9. Neutral Salt Spray (NSS) test

Salt spray testing is an environmental test that uses artificially simulated salt spray conditions created by salt spray test equipment to evaluate the corrosion resistance of products or metal materials. There are two main types of salt spray tests: neutral salt spray (NSS) and acidic salt spray (CASS). The difference between the two lies in the standards they comply with and the test methods employed. Sintered neodymium iron boron undergoes neutral salt spray testing using a continuous spray method according to national standards. The test conditions are as follows: temperature of 35±2°C, 5±1% NaCl solution (by mass), and the pH of the collected salt spray solution is between 6.5 and 7.2. The angle at which the specimen is placed can affect the test results. The specimen surface should be inclined at an angle of 45±5° within the salt spray chamber.

10. Humidity and heat test

Sintered NdFeB wet heat test is a method to accelerate the evaluation of the sample’s resistance to degradation under humid and hot conditions. The sample is subjected to a high unsaturated water vapor pressure for an extended period. The test conditions are: temperature 85°C ± 2°C, relative humidity 85% ± 5%, and distilled water or deionized water is used for humidification. The severity level is 1, which is 168 hours.

11. Pressure Cooker Test（PCT）

Pressure cooker tests are generally referred to as pressure cooker boiling tests or saturated steam tests. The main purpose is to place the test samples in a harsh environment with high temperature, saturated humidity, and pressure to test the sample’s resistance to high humidity.

12. Hardness and strength

Hardness refers to a material’s resistance to localized deformation when a harder object is pressed into its surface. It is a measure used to compare the relative hardness of different materials. Higher hardness indicates a stronger resistance to plastic deformation.
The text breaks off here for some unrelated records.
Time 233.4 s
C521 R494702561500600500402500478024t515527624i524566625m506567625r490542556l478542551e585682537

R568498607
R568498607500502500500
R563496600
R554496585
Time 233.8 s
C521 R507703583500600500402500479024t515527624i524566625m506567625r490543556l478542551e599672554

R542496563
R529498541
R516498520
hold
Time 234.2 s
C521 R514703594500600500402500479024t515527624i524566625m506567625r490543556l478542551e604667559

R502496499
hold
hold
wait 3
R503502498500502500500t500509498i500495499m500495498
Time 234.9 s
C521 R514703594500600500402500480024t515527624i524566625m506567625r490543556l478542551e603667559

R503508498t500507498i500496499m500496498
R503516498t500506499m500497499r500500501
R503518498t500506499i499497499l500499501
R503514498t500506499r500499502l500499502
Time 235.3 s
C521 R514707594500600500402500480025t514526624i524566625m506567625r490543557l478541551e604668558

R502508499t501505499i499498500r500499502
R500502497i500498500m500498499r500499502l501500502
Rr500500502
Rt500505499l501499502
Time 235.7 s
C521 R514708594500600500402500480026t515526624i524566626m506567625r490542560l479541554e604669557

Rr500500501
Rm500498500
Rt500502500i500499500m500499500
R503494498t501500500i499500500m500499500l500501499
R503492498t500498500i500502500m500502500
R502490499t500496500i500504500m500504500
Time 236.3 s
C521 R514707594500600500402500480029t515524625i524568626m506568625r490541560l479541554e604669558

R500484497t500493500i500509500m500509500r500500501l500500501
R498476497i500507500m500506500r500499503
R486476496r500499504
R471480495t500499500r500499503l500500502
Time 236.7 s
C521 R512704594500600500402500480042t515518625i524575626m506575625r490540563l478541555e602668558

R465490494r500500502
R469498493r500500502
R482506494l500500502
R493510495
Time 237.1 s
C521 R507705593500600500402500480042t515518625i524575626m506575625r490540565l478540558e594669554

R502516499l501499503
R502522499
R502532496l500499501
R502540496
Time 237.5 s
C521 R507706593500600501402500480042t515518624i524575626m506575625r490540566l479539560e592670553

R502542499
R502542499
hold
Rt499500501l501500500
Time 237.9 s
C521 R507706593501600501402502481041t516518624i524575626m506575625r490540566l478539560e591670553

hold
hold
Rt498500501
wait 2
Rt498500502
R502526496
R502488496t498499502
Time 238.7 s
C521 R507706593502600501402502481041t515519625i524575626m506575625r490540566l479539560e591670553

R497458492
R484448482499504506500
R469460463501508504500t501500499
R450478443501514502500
Strength refers to the maximum ability of a material to resist external forces. Depending on the type of external force, strength can be categorized into:

• Tensile strength: the maximum stress a material can withstand when under tension.
• Compressive strength: the maximum stress a material can withstand when under compression.
• Flexural strength: the maximum stress a material can withstand when subjected to bending.

13. Crack resistance

Typically reflecting the strength of crack propagation in a material, fracture toughness is measured in units of MPa·m1/2. To test the fracture toughness of a material, tensile testing machines, stress sensors, extensometers, dynamic strain amplifiers, etc., are required. Additionally, the specimen needs to be prepared in a thin sheet form.

14. Impact strength (impact fracture toughness)

Impact strength (impact fracture toughness) reflects the energy absorbed by a material during the fracture process under impact stress, with units of J/m². The measured value of impact strength is highly sensitive to the size, shape, processing precision, and testing environment of the specimen, leading to a large dispersion in the measured values.

15. Bending strength

Bending strength is a measure of a material’s resistance to fracture under a three-point bending load. Due to the ease of sample preparation and measurement, it is the most commonly used method to describe the mechanical properties of sintered NdFeB magnets.